Run the following code to load the data into your global environment.
# load data
data <- Guyer
# take a look at the data
head(Guyer)
## cooperation condition sex
## 1 49 public male
## 2 64 public male
## 3 37 public male
## 4 52 public male
## 5 68 public male
## 6 54 public female
Last time we wanted to compare the mean cooperation level to an experimenter specified level (50% cooperation).
Now, let’s ask a new research question: does whether the decision was made publicly or anonymously have an effect on people’s cooperation levels?

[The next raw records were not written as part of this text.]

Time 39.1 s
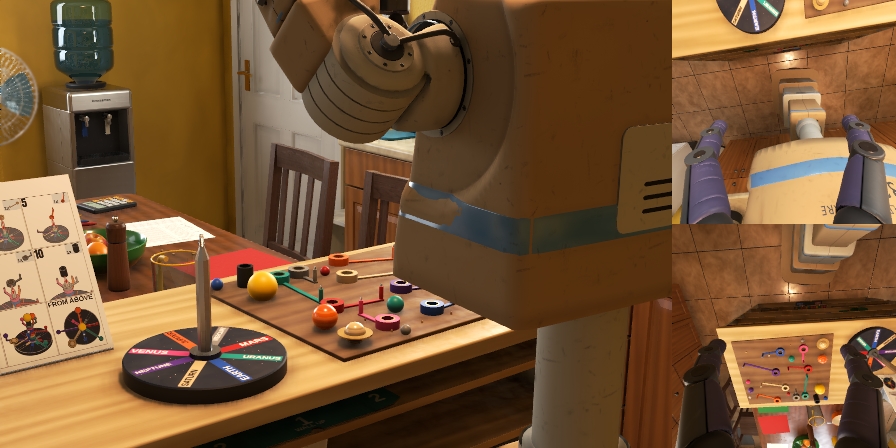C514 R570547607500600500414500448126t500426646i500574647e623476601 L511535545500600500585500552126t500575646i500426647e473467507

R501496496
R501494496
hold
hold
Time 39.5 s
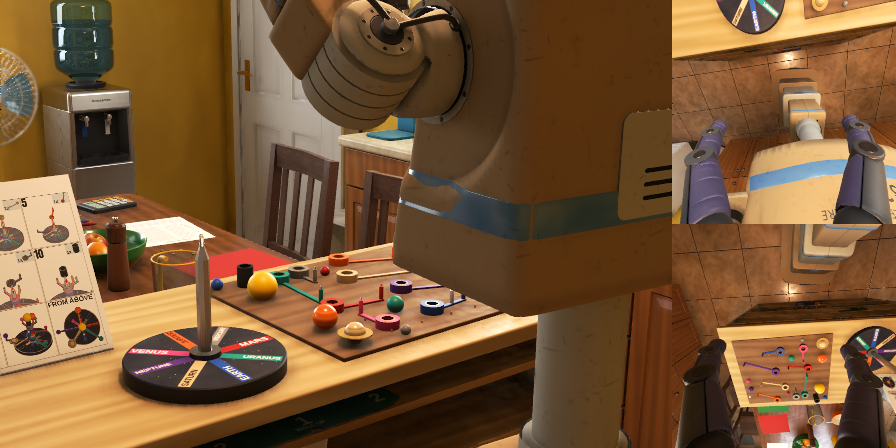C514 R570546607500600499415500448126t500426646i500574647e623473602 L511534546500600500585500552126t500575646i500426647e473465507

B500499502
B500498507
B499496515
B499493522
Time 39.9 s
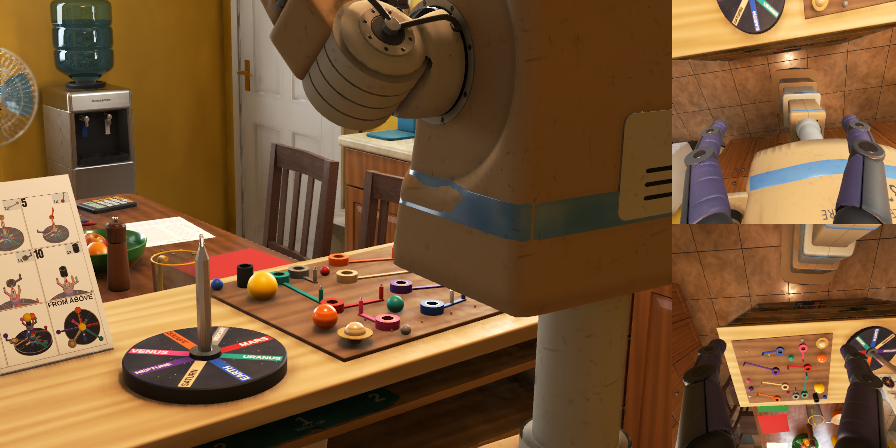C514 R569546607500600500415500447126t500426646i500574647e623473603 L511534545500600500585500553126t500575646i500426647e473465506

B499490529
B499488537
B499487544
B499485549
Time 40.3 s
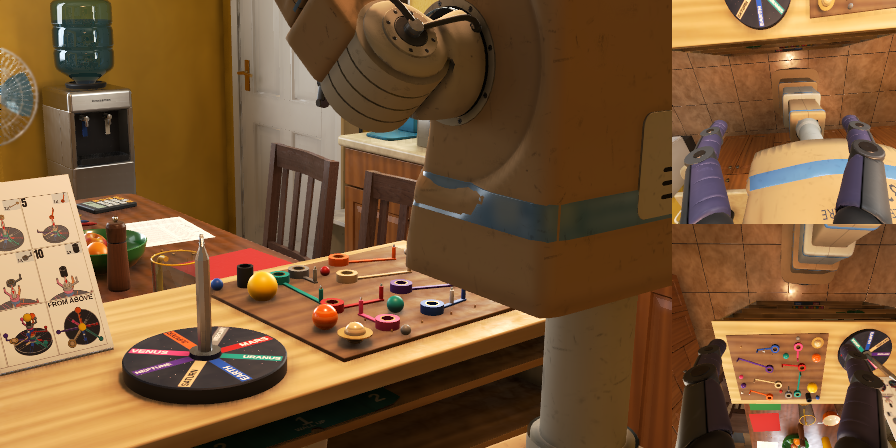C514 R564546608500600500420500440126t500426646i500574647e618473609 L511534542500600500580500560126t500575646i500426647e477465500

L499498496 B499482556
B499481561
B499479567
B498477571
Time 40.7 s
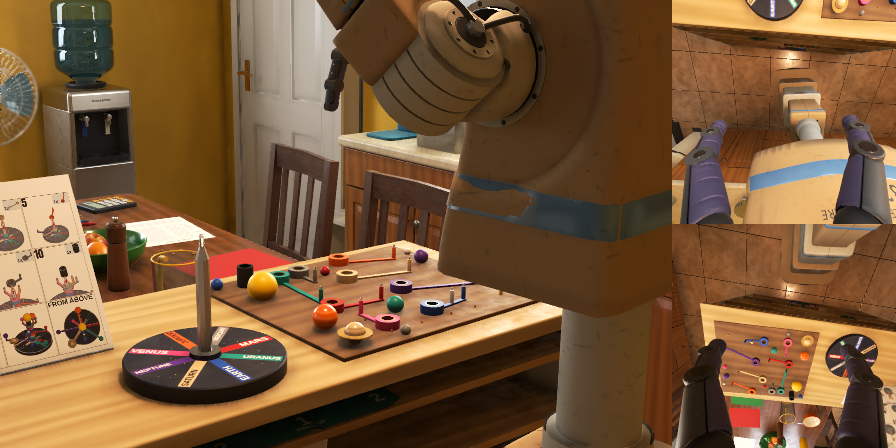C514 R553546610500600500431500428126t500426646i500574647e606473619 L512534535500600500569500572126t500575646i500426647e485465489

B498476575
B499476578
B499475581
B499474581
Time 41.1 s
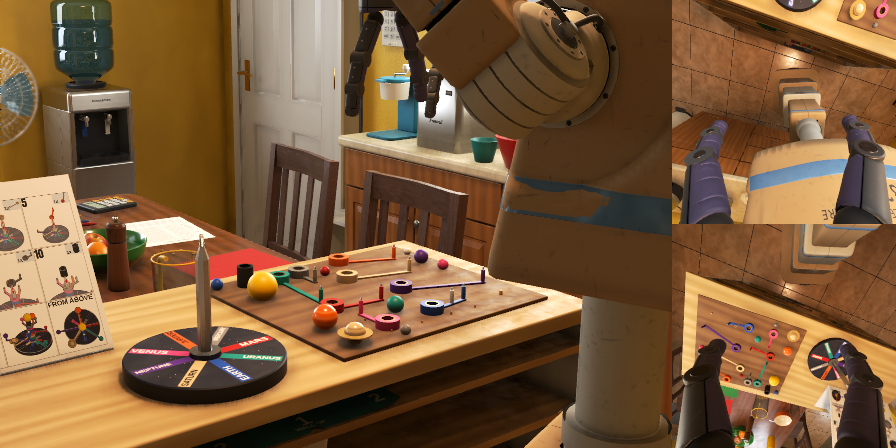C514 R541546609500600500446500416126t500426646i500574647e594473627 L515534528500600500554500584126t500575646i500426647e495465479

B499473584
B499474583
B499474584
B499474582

For this case, we will use an independent samples t-test, which is used to compare the means of two independent samples.
The null hypothesis would be:
\[H_{0}: \mu_1 = \mu_2\]
The alternative hypothesis would be:
\[H_{1}: \mu_1 \neq \mu_2\]
The assumptions include..
Another way of stating the null hypothesis is that, if the two population means are equal, than the difference between the two population means (population mean 1 minus population mean 2) is zero, as shown below:
\[H_{0}: \mu_1 - \mu_2 = 0\]
Remember the sampling distribution of means is used to represent the results we would expect to obtain if the null hypothesis is true.
For an independent samples t-test, the sampling distribution is a t distribution that represents all the possible sample mean differences we could expect to obtain if we randomly obtained samples from two populations with equal population means and calculated the difference between each pair of sample means and plotted those sample mean differences in a distribution.

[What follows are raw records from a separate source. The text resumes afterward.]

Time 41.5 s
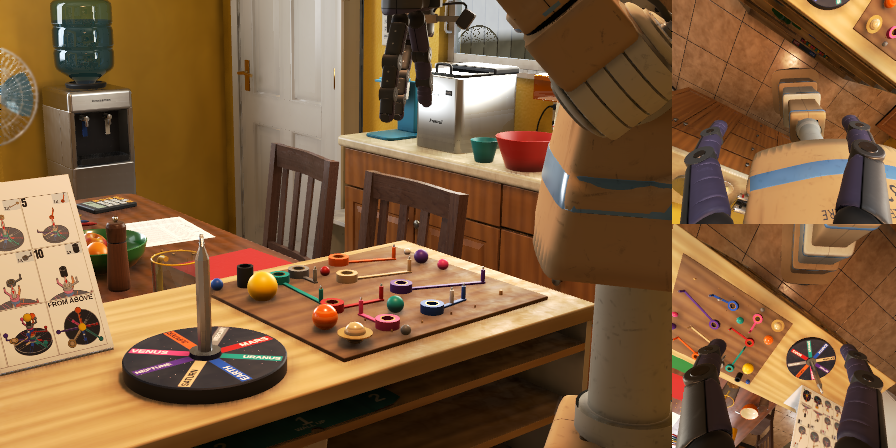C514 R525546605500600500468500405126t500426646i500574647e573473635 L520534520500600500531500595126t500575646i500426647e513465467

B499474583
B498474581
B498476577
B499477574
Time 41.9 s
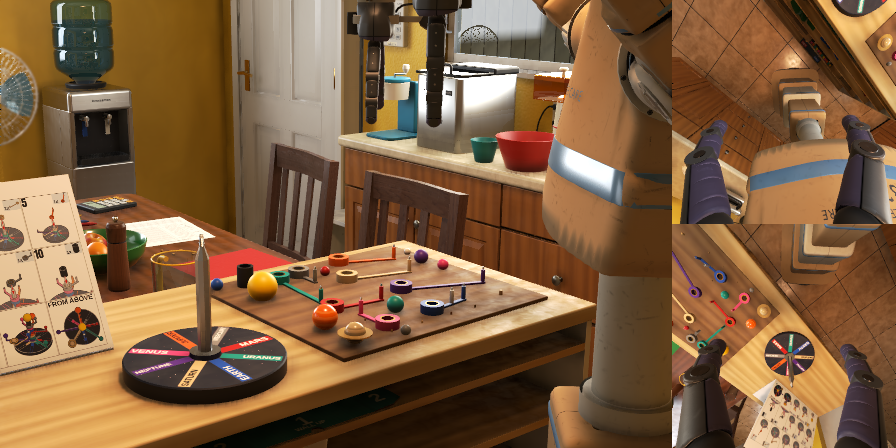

We’ll firrst talk about how to calculate standard error of the sampling distribution if performing a student’s t-test, which assumes that the population standard deviations are equal.

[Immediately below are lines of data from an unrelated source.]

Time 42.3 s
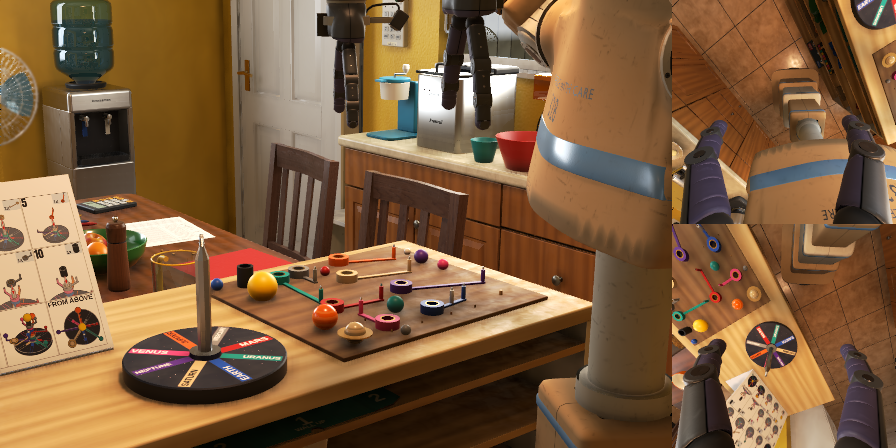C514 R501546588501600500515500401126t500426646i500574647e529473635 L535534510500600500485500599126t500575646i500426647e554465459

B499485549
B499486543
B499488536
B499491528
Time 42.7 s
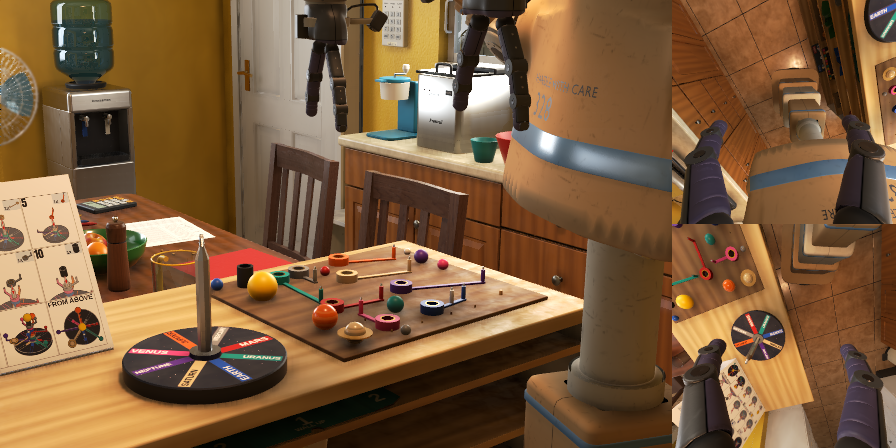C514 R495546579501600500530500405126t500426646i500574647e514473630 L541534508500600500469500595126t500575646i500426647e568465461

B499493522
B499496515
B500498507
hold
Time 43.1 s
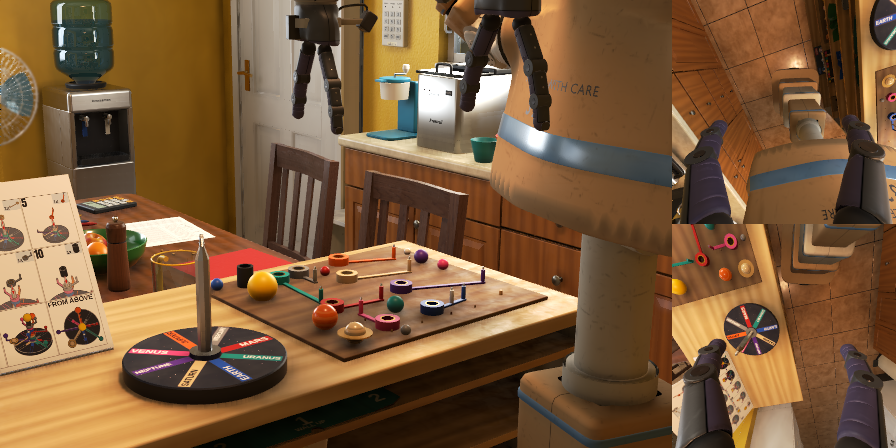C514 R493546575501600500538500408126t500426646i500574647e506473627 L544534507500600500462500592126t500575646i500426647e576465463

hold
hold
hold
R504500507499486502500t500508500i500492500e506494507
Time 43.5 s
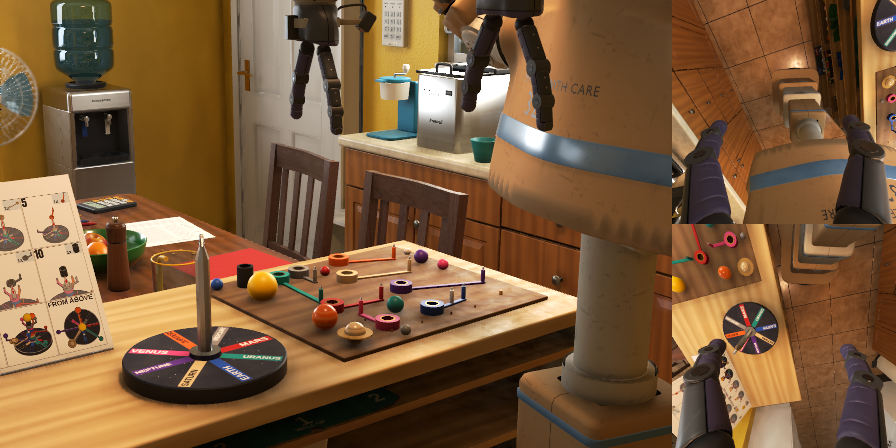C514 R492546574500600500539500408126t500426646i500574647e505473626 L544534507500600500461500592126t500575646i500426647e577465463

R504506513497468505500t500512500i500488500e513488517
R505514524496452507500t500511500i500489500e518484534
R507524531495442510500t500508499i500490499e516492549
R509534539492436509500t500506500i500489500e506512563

The standard error of the difference, aka the standard deviation of the sampling distribution of differences between means, is calculated as:
\[\sigma_{d} = \hat{\sigma_{p}} \sqrt{(\frac{1}{N_{1}} + \frac{1}{N_{2}})}\] For student’s t-test (which assumes the standard deviations of the two populations are equal), \(\hat{\sigma_{p}}\) is the pooled estimate of the population standard deviation and is calculated as:
\[\hat{\sigma_{p}} = \sqrt{\frac{{{(N_{1} - 1)\hat{\sigma_{1}^{2}} + (N_{2} - 1)\hat{\sigma_{2}^{2}}}}} {N_{1} + N_{2} - 2}}\]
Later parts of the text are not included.